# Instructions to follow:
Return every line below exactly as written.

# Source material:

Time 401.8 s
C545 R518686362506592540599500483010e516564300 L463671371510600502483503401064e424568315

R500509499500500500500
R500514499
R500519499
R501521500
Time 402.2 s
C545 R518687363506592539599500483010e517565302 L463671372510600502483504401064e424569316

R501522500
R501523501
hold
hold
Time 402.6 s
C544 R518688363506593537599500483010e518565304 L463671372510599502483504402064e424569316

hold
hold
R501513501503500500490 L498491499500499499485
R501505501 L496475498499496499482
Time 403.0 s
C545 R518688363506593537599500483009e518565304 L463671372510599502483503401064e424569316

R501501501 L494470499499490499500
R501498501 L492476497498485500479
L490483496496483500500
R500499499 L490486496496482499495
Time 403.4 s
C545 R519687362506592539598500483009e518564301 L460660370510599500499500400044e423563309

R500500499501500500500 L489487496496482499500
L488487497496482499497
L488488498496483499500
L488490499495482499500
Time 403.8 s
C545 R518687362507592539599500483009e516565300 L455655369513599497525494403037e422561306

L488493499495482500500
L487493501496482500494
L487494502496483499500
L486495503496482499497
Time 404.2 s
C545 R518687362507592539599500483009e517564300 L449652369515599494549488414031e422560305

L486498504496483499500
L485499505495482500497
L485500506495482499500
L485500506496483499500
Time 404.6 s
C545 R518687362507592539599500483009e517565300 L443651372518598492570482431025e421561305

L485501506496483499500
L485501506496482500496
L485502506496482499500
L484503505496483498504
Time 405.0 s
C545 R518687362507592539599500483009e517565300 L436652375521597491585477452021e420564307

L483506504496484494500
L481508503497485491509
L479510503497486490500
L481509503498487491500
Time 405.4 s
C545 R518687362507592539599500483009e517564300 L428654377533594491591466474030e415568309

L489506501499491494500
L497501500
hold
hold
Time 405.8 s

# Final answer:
Time 401.8 s
C545 R518686362506592540599500483010e516564300 L463671371510600502483503401064e424568315

R500509499500500500500
R500514499
R500519499
R501521500
Time 402.2 s
C545 R518687363506592539599500483010e517565302 L463671372510600502483504401064e424569316

R501522500
R501523501
hold
hold
Time 402.6 s
C544 R518688363506593537599500483010e518565304 L463671372510599502483504402064e424569316

hold
hold
R501513501503500500490 L498491499500499499485
R501505501 L496475498499496499482
Time 403.0 s
C545 R518688363506593537599500483009e518565304 L463671372510599502483503401064e424569316

R501501501 L494470499499490499500
R501498501 L492476497498485500479
L490483496496483500500
R500499499 L490486496496482499495
Time 403.4 s
C545 R519687362506592539598500483009e518564301 L460660370510599500499500400044e423563309

R500500499501500500500 L489487496496482499500
L488487497496482499497
L488488498496483499500
L488490499495482499500
Time 403.8 s
C545 R518687362507592539599500483009e516565300 L455655369513599497525494403037e422561306

L488493499495482500500
L487493501496482500494
L487494502496483499500
L486495503496482499497
Time 404.2 s
C545 R518687362507592539599500483009e517564300 L449652369515599494549488414031e422560305

L486498504496483499500
L485499505495482500497
L485500506495482499500
L485500506496483499500
Time 404.6 s
C545 R518687362507592539599500483009e517565300 L443651372518598492570482431025e421561305

L485501506496483499500
L485501506496482500496
L485502506496482499500
L484503505496483498504
Time 405.0 s
C545 R518687362507592539599500483009e517565300 L436652375521597491585477452021e420564307

L483506504496484494500
L481508503497485491509
L479510503497486490500
L481509503498487491500
Time 405.4 s
C545 R518687362507592539599500483009e517564300 L428654377533594491591466474030e415568309

L489506501499491494500
L497501500
hold
hold
Time 405.8 s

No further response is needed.